History of Tango – Part 7: Origins of the Orquesta Típica – Francisco Canaro

History of Tango – Part 7: Origins of the Orquesta Típica – Francisco Canaro

According to Tango historian Orlando Del Greco “In this name, all the Tango is summarized”.

Francisco Canaro, artistic name of Francisco Canaroso, was born in Uruguay in 1888.

During his early childhood he moved with his family to Buenos Aires, where they rented a room in a “conventillo”, collective form of accommodation or housing in which several poor families shared a house, typically one family for each room using communal sanitary services. His family was very poor. Later, he would become one of the wealthiest people in Argentina, and a major contributor to the diffusion of Tango in Buenos Aires, the rest of Argentina and abroad. He went on to be very involved in the struggle for musicians and composers rights, making it possible to make a living for musicians and generating incentives for them to improve and be creative.

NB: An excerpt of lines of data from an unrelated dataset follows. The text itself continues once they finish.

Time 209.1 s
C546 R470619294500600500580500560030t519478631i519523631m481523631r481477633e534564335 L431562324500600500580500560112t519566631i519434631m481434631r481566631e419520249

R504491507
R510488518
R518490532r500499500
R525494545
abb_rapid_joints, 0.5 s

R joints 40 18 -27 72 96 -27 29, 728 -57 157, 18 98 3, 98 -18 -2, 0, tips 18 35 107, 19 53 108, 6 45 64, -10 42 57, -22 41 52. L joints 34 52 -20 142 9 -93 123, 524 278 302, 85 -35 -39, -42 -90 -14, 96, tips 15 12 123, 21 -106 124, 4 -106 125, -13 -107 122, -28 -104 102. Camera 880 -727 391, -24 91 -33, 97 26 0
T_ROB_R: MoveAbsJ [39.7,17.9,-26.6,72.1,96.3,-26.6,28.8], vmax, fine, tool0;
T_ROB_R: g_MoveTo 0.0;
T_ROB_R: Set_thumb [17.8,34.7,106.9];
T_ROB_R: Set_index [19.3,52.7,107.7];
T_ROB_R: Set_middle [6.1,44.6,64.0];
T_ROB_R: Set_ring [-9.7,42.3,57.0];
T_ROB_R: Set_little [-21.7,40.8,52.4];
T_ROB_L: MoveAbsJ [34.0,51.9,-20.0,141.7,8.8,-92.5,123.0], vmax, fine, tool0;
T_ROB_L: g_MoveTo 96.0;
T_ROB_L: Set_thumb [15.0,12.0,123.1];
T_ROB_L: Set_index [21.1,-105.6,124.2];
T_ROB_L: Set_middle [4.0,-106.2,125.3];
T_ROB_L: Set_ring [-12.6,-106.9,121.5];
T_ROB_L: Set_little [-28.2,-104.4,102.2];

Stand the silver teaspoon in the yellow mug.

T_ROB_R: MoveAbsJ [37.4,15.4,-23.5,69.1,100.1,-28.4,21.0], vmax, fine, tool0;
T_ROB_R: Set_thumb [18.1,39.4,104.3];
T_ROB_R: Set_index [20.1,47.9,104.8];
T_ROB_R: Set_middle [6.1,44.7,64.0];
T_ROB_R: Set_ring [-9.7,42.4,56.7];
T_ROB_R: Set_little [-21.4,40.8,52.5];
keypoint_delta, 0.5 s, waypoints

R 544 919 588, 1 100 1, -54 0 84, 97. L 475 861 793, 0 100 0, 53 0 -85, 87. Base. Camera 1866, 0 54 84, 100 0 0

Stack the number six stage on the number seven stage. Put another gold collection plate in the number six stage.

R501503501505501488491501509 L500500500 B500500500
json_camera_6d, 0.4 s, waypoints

His life runs parallel to the history of Tango: starting in the poorest neighborhoods of Buenos Aires, moving up the social ladder, eventually achieving world wide recognition.

Not long after Canaro and his family arrived in Buenos Aires, a smallpox epidemic broke out. Three of his siblings got sick, causing one of them to die. To avoid contracting smallpox, Francisco and his remaining siblings had to sleep outside his family’s one-room home.

They decided that they needed to do something to help, and without telling his parents, Francisco, Rafael and Luis went to sell newspapers in the streets.

They would beg in the streets to get some money to buy newspapers at 5 cents, to sell them at 8 cents. They found a corner that seemed well suited for the enterprise, at Entre Rios and San Juan streets, but they soon discovered the corner was already the post of two other brothers. A conflict soon developed into a fight that ended with all of them at the police station. There they settled on an arrangement to share that corner and a new post with the other siblings.

Francisco also worked as shoeshine boy in the afternoons, after selling newspapers in the mornings.

Later Canaro and his family moved to a “conventillo” at Sarandí 1358, occupying Room 31, where one of his neighbors was Vicente Greco. In modern day Buenos Aires, the freeway from the Ezeiza Airport to the downtown area passes over the former location of this “conventillo”.

When he and his family moved, Francisco got a job in a workshop manufacturing oil cans.

His passion for music began in his childhood. He had a good voice and would be a soloist during the comparsas de carnaval (Carnival Parades). Later, a neighbor in the “conventillo”, taught him to play the guitar, and soon he started playing with other kids in the neighborhood parties.

He also learned how to play the mandolin, but his dream was to play the violin. Not being able to afford one, he made his own using an oil can and a wooden board.